The ongoing conflict in Iran has triggered a significant downturn in Indian stock markets, with a substantial number of stocks experiencing double-digit falls since the conflict began. This widespread selling has been fueled by rising oil prices and growing geopolitical tensions, which are affecting key sectors such as aviation and infrastructure. As the situation continues to unfold, investors are becoming increasingly cautious, leading to market volatility
The Indian stock market has been severely impacted by the Iran war, with over 400 stocks experiencing double-digit falls since the conflict began. This decline is largely attributed to the rising oil prices, which have increased the cost of production and transportation for various industries. The aviation sector, in particular, has been hit hard, with airlines such as IndiGo introducing fuel surcharges to mitigate the impact of rising aviation turbine fuel prices.
Market Correction and Opportunities
According to market experts, the current correction in the Indian market has created opportunities in certain sectors such as power, infrastructure, and auto.
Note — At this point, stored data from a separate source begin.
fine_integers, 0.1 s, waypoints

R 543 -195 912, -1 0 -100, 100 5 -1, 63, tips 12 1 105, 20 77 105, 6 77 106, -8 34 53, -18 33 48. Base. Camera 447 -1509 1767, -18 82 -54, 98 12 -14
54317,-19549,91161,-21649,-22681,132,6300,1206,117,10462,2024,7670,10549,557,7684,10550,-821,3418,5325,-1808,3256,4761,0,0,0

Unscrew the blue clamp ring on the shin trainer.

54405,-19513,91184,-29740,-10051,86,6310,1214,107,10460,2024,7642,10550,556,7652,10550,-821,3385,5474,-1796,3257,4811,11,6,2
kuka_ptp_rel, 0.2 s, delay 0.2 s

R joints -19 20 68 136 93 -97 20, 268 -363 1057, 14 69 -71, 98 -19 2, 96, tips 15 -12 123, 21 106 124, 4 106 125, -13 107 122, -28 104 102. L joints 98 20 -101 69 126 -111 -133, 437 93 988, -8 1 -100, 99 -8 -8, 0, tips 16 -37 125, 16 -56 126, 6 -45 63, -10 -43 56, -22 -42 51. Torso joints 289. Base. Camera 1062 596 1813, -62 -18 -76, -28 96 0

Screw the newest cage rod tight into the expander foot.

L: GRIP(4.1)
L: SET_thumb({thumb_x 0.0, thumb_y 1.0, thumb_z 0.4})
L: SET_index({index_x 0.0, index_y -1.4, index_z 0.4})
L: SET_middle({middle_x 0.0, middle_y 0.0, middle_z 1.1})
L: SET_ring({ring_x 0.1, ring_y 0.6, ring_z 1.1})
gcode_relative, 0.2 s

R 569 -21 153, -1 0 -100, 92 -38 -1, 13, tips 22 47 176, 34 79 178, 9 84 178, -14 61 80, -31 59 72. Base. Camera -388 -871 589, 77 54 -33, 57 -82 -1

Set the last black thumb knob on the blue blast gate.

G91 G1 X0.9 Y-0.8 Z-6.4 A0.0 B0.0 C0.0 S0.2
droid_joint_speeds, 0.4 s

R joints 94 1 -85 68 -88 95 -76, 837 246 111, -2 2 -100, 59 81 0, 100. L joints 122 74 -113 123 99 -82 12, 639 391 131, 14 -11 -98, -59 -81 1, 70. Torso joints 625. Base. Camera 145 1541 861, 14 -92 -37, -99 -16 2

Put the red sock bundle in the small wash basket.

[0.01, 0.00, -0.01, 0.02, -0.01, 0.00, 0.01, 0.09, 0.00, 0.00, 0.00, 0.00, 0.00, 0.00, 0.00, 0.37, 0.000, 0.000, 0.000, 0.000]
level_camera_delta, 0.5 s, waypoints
Devang Mehta, a market analyst, believes that these sectors look attractive after the correction, despite the global tensions and rising oil prices. However, investors are advised to exercise caution and carefully evaluate the risks and potential returns before making any investment decisions.
Impact on Commodities
The Iran war has also had a significant impact on commodity prices, with gold and silver experiencing a sharp decline. On the Multi Commodity Exchange (MCX), gold fell by Rs 1,811 to Rs 1,56,000, while silver dropped by over Rs 4,000 to Rs 45,000. The rise in oil prices has dampened hopes of near-term US rate cuts, leading to a decline in precious metal prices. As the situation continues to evolve, it is likely that commodity prices will remain volatile, affecting various industries and investors.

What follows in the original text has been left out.